Review | Film review: Fire at Sea – documentary is a searing snapshot of migrant crisis

Italian filmmaker Gianfranco Rosi opts for intimacy rather than bombast in telling the story of Mediterranean islanders and their interactions with incoming migrants and refugees

Film reviews

4/5 stars

A quietly hewn, occasionally powerful documentary, Gianfranco Rosi’s Fire at Sea begins by stating: “On the isolated Sicilian island of Lampedusa, in the past 20 years, 400,000 migrants have landed there, attempting to reach Europe from North Africa. During that time, an estimated 15,000 have died.”

Another director might immediately cut to an emotive shot of overcrowded boats, but not Rosi; the camera hones in on Samuele, a young islander out foraging for a piece of wood to make a slingshot. This mischievous 12 year-old boy, who spends his days pinging missiles and letting off firecrackers, is just one of the Lampedusans that Rosi trails, building up a picture of local life.

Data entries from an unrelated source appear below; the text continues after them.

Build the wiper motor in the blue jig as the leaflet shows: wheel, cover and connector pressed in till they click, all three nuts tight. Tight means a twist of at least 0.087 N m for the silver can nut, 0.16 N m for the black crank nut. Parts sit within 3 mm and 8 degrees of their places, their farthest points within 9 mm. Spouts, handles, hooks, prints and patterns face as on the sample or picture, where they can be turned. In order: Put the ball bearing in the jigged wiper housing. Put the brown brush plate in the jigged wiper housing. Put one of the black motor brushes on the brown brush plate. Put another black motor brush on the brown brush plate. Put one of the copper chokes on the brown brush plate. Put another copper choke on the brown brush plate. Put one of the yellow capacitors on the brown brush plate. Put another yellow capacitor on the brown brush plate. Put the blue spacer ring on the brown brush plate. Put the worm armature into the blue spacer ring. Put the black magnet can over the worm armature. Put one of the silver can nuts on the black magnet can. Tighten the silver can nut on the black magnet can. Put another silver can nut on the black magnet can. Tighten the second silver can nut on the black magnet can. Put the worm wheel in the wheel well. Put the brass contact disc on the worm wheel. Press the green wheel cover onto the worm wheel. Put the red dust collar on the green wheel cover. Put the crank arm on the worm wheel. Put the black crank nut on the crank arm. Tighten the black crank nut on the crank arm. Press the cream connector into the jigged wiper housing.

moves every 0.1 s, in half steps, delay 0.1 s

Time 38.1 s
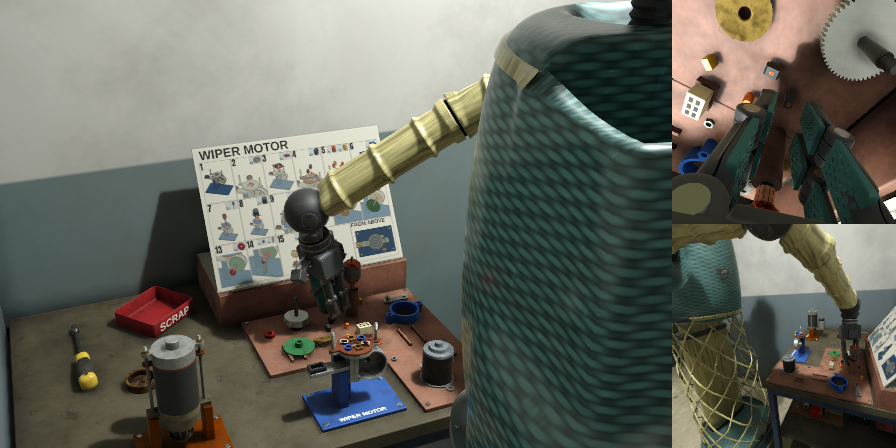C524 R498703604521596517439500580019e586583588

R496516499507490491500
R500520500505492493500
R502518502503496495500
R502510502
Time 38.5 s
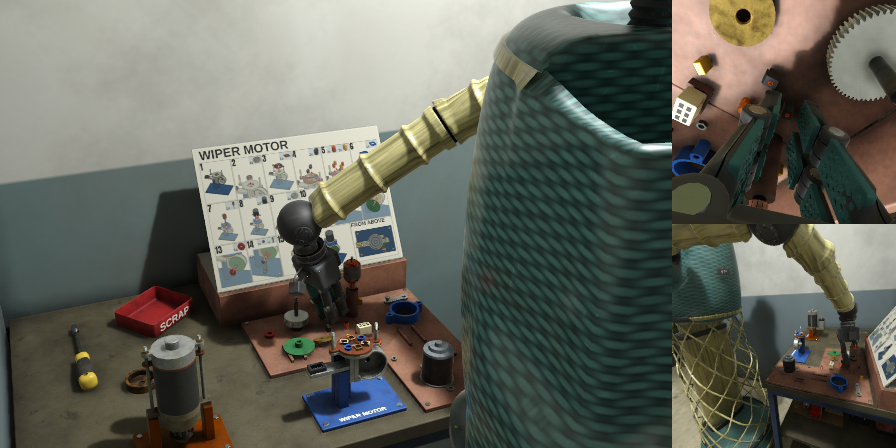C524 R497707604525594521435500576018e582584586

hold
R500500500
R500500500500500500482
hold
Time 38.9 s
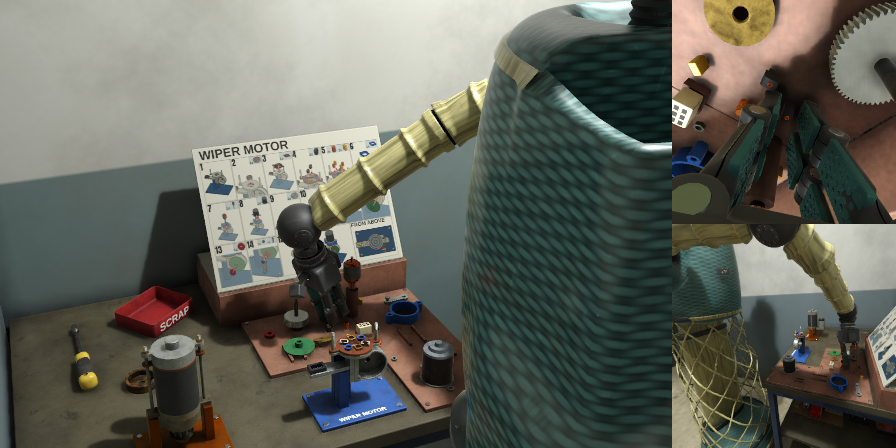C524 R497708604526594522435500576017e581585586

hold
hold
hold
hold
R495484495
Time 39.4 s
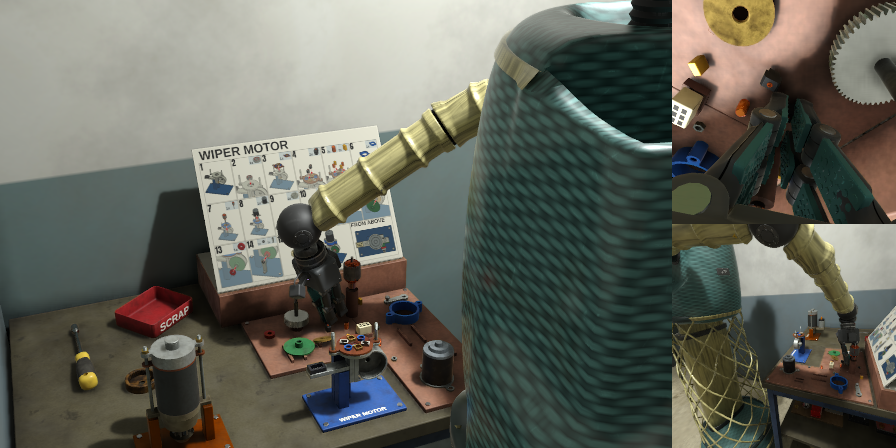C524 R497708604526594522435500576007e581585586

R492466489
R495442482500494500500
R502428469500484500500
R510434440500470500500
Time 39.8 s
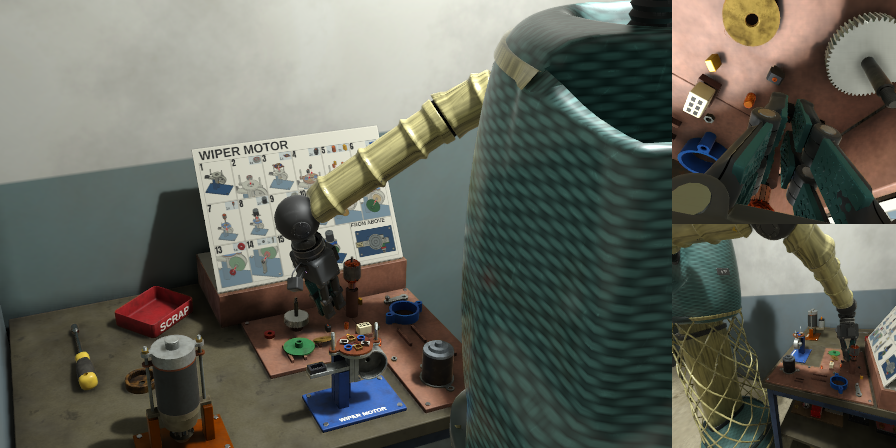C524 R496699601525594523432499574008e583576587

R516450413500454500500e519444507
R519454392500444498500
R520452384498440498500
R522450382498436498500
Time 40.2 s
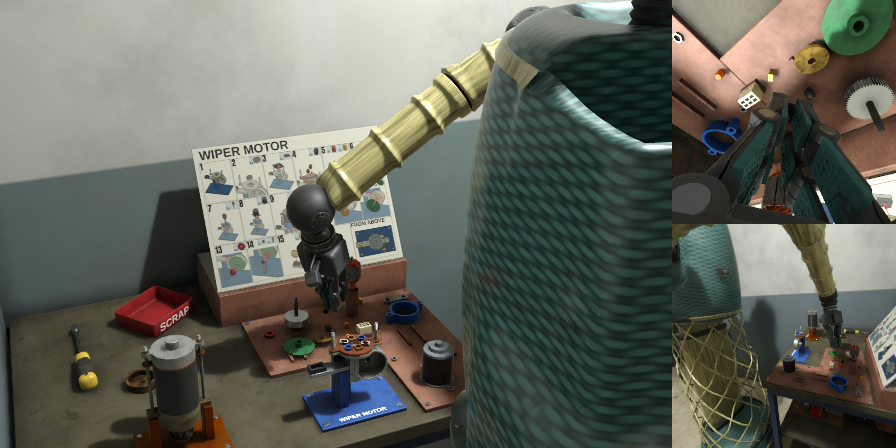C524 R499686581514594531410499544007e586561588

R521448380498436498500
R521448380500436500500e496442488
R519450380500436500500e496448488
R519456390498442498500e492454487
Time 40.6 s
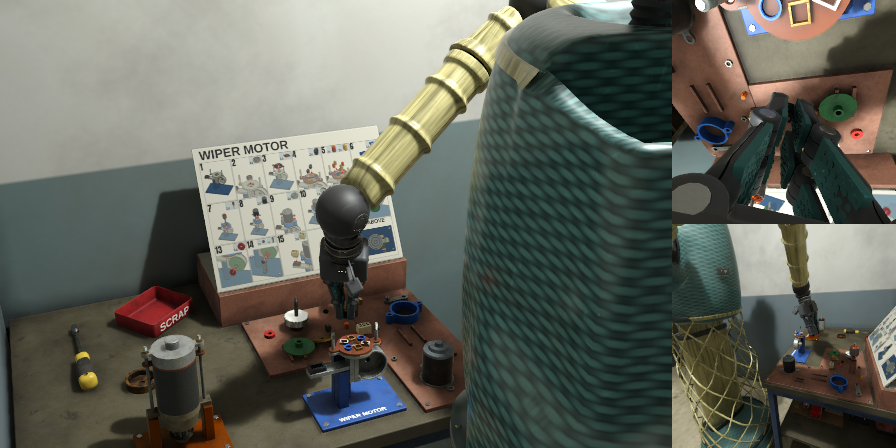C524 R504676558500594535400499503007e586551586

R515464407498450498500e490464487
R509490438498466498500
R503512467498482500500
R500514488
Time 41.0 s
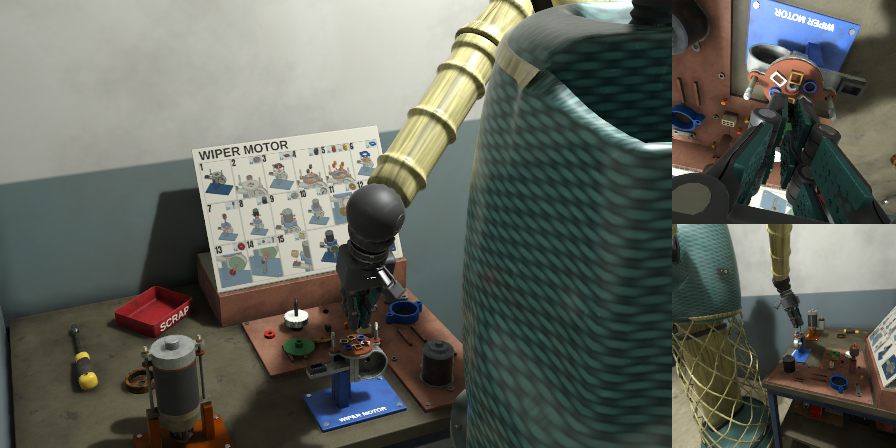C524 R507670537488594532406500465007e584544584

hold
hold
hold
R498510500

Initially, it feels meandering: clips of a local DJ playing Sicilian folk songs; a mother preparing food as she mutters “poor souls” upon hearing of the latest shipwreck disaster; the doctor who scans the pregnant belly of one of the migrants.

Winner of the Golden Bear at the 2016 Berlin Film Festival, Rosi’s movie works imperceptibly, gradually building up its horrors. There are frequent outings on the patrol boats that intercept the vessels, as men in protective suits bring in dozens of migrants smelling of diesel fumes. Just as powerful are the distress calls, as one woman screams their boat is sinking; like the second world war distress flares that left the ocean lit red, this is the Mediterranean’s very own fire at sea.

Juxtaposed with the gentle island life, it’s a discomforting mix. Samuele, who becomes a mascot for the film, is seen to go out to sea with his fisherman father, only to be sick over the side. His problems pale rather next to life on a refugee flotilla, with people dying of hunger and drinking urine to survive, as one tells us in an emotional hymn.
A scene from Fire at Sea.

Never preaching, Rosi leaves it for us to soak up these revelations. The result is sometimes wayward but peppered with images that sear the brain.